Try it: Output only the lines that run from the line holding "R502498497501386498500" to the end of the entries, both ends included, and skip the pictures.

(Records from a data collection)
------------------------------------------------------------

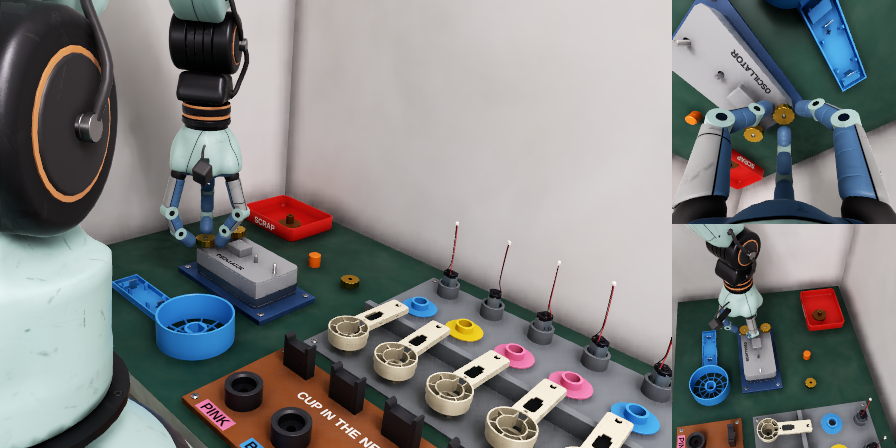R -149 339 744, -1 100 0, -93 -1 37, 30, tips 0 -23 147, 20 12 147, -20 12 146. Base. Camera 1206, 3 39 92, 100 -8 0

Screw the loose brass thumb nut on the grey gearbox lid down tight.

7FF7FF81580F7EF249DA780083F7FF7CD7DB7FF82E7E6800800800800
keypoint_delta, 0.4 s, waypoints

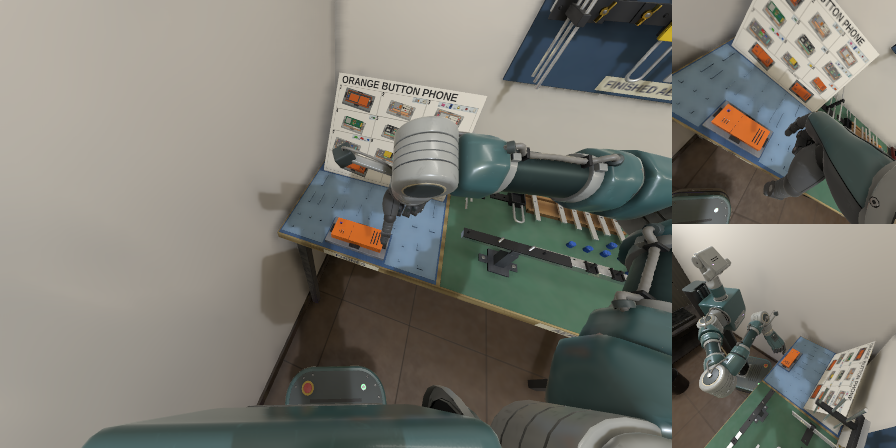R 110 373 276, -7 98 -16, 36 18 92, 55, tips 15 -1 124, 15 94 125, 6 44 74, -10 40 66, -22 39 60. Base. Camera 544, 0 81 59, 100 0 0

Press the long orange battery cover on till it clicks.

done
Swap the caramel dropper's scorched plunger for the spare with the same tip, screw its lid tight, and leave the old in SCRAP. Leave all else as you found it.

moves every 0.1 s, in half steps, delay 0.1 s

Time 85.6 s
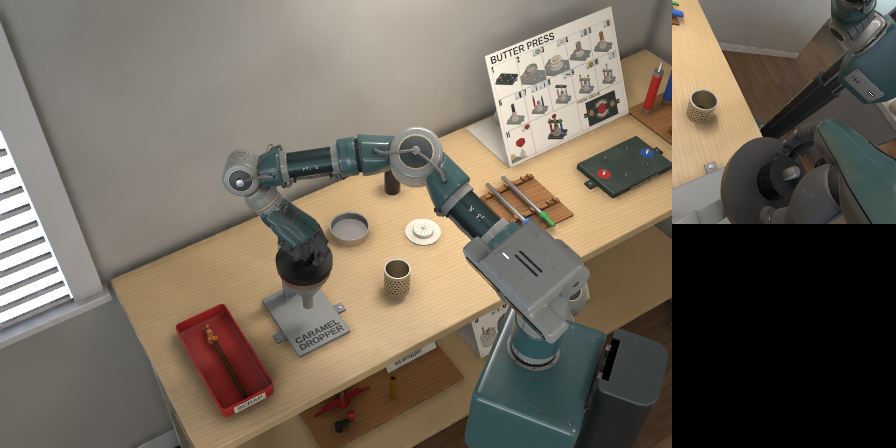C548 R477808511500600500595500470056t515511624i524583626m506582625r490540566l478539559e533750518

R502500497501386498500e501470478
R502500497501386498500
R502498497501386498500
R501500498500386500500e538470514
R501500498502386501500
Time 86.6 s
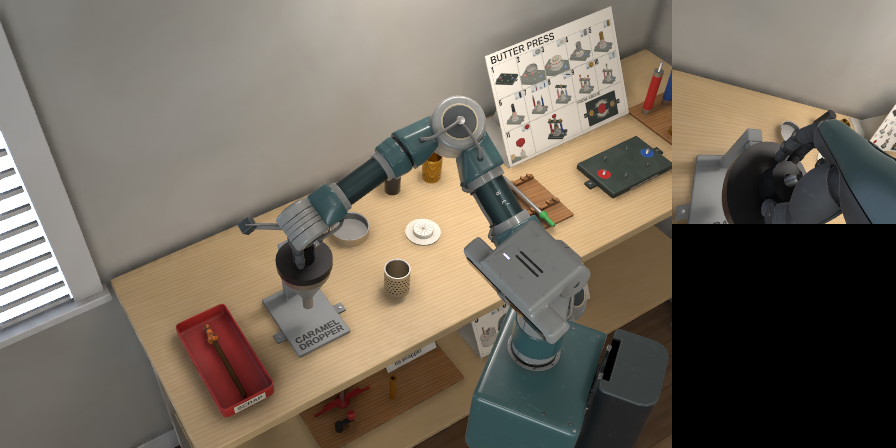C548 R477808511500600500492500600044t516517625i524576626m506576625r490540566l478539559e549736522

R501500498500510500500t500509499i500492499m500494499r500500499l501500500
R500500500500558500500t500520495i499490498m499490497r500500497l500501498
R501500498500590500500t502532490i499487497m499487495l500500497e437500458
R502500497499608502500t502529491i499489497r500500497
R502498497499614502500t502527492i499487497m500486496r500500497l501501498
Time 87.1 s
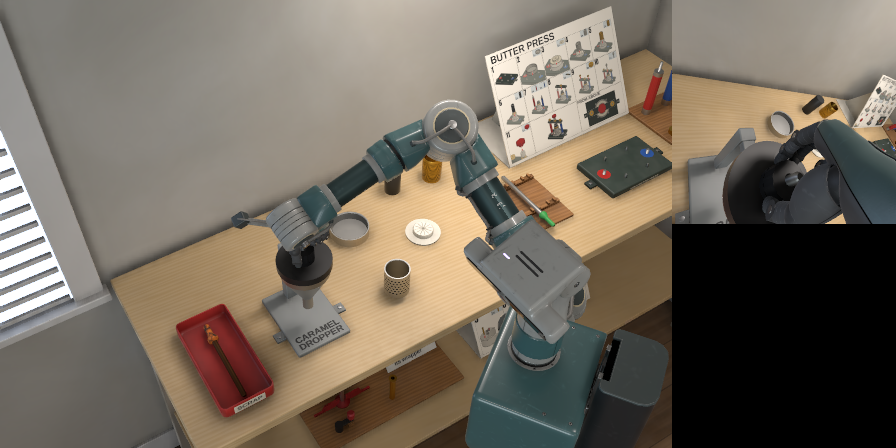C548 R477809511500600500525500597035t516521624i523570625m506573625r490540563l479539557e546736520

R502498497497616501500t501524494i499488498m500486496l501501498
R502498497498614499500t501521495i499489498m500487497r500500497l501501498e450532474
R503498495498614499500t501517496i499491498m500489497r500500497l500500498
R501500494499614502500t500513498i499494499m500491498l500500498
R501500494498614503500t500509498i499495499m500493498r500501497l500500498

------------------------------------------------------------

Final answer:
R502498497501386498500
R501500498500386500500e538470514
R501500498502386501500
Time 86.6 s
C548 R477808511500600500492500600044t516517625i524576626m506576625r490540566l478539559e549736522

R501500498500510500500t500509499i500492499m500494499r500500499l501500500
R500500500500558500500t500520495i499490498m499490497r500500497l500501498
R501500498500590500500t502532490i499487497m499487495l500500497e437500458
R502500497499608502500t502529491i499489497r500500497
R502498497499614502500t502527492i499487497m500486496r500500497l501501498
Time 87.1 s
C548 R477809511500600500525500597035t516521624i523570625m506573625r490540563l479539557e546736520

R502498497497616501500t501524494i499488498m500486496l501501498
R502498497498614499500t501521495i499489498m500487497r500500497l501501498e450532474
R503498495498614499500t501517496i499491498m500489497r500500497l500500498
R501500494499614502500t500513498i499494499m500491498l500500498
R501500494498614503500t500509498i499495499m500493498r500501497l500500498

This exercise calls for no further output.